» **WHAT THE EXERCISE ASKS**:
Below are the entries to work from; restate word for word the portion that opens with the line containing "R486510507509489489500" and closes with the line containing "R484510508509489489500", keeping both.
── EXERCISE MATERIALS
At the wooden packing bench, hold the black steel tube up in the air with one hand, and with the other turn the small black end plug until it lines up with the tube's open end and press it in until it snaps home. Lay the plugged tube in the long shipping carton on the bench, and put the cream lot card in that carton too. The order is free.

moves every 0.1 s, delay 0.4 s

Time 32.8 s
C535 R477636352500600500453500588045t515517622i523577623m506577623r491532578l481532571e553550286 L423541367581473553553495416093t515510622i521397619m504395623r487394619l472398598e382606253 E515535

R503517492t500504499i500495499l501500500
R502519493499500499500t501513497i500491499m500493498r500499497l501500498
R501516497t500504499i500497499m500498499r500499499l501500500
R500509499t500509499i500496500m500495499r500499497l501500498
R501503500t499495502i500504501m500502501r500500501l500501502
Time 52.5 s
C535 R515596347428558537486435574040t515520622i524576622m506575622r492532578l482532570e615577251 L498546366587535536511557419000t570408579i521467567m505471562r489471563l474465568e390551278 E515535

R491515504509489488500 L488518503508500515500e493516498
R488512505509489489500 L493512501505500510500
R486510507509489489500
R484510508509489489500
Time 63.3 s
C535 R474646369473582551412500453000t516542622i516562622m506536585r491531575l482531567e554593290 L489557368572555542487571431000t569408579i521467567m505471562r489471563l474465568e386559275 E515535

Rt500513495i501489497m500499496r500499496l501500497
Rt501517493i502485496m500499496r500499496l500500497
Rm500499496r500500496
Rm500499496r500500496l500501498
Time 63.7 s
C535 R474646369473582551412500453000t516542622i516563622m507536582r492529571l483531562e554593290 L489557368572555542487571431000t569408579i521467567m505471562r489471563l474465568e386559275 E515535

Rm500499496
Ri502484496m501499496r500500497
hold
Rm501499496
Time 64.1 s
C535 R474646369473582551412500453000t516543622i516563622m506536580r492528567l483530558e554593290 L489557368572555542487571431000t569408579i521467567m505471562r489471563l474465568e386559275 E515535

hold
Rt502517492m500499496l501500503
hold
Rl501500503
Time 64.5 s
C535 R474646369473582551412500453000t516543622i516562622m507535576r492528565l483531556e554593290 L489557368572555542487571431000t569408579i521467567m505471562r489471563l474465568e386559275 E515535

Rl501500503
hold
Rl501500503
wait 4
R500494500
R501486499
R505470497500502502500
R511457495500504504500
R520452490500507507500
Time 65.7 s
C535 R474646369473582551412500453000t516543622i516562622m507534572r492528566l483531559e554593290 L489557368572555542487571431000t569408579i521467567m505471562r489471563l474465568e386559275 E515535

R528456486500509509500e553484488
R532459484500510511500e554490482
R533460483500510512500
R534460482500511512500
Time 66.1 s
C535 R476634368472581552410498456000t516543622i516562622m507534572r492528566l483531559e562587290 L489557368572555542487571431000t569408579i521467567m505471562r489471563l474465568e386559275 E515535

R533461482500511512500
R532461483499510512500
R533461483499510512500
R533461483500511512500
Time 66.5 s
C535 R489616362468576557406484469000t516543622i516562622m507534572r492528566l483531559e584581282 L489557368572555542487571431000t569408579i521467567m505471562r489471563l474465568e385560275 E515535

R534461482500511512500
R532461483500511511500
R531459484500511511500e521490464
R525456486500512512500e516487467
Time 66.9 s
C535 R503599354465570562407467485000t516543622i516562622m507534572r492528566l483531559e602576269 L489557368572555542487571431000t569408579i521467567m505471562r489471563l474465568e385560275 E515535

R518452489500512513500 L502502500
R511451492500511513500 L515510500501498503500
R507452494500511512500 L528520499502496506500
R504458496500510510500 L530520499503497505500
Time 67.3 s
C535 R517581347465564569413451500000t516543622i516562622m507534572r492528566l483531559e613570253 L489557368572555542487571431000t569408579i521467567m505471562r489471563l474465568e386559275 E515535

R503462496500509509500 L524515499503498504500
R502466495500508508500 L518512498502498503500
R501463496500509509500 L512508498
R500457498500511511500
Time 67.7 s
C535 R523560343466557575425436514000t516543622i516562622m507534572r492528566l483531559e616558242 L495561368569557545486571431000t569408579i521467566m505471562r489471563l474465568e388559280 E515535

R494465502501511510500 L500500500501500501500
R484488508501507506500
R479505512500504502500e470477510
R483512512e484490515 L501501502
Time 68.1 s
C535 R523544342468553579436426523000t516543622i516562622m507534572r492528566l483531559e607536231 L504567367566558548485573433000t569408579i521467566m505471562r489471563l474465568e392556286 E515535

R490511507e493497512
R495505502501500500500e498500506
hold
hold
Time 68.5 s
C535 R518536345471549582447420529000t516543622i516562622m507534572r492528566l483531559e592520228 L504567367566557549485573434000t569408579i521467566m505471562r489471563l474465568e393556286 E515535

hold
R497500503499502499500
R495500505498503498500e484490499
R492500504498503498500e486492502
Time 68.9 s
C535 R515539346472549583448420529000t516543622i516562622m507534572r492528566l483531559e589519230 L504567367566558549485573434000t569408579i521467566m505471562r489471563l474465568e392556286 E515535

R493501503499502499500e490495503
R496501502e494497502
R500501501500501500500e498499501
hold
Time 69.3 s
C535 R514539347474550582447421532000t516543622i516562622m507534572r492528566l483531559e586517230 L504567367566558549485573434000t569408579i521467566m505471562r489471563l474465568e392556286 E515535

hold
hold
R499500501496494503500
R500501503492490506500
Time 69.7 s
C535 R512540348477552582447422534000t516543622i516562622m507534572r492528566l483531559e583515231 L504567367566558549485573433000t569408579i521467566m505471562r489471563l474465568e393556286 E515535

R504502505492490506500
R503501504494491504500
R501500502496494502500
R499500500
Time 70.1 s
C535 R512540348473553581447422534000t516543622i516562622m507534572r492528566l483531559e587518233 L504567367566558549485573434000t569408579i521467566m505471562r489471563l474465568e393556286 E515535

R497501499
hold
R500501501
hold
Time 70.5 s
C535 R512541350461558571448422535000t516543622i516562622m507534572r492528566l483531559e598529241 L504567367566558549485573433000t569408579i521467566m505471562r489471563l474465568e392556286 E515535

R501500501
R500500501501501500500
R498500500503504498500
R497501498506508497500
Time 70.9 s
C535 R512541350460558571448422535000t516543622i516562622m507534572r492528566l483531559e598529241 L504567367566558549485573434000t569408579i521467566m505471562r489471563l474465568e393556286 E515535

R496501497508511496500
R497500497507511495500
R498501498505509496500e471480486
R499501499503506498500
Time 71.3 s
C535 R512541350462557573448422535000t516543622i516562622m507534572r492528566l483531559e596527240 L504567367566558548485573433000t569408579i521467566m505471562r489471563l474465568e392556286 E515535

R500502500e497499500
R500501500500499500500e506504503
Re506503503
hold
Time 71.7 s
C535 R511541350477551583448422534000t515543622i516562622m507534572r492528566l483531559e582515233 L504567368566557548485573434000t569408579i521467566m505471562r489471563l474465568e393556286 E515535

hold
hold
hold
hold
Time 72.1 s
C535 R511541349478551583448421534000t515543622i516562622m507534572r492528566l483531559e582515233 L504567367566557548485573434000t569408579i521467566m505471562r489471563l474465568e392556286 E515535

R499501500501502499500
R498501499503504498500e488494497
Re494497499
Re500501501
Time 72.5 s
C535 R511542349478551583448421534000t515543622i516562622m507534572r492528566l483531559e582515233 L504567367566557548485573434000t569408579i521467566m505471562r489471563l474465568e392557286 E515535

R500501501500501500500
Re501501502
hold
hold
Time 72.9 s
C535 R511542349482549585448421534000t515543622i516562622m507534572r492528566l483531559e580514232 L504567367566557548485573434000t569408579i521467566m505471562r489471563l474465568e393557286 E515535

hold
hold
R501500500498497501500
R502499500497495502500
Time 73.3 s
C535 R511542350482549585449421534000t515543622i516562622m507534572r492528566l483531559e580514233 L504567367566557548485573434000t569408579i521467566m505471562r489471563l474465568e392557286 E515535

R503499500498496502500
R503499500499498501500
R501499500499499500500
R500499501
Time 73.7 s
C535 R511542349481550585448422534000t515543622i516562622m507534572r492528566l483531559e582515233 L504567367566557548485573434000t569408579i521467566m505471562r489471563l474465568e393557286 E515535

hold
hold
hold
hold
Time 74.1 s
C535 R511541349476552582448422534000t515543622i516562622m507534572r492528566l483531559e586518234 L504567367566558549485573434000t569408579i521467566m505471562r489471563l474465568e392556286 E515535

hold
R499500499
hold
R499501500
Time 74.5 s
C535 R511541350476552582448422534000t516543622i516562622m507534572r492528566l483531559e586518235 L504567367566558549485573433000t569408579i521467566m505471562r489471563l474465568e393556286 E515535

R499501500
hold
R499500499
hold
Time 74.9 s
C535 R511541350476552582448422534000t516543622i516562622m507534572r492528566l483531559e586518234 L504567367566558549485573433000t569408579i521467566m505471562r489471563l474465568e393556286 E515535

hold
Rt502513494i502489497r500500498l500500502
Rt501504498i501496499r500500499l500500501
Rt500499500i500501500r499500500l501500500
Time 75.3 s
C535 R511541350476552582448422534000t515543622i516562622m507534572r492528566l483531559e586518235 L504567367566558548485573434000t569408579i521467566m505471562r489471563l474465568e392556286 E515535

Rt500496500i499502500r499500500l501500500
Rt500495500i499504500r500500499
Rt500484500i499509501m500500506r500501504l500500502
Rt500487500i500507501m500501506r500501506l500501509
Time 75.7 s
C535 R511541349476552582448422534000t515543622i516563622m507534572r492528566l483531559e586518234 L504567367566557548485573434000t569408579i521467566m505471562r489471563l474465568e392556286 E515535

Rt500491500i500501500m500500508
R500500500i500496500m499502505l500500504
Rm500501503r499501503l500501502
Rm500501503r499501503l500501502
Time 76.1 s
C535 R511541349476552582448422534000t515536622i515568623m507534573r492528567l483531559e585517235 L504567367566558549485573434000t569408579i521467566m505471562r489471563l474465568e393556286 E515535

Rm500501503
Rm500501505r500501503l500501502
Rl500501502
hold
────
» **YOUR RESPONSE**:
R486510507509489489500
R484510508509489489500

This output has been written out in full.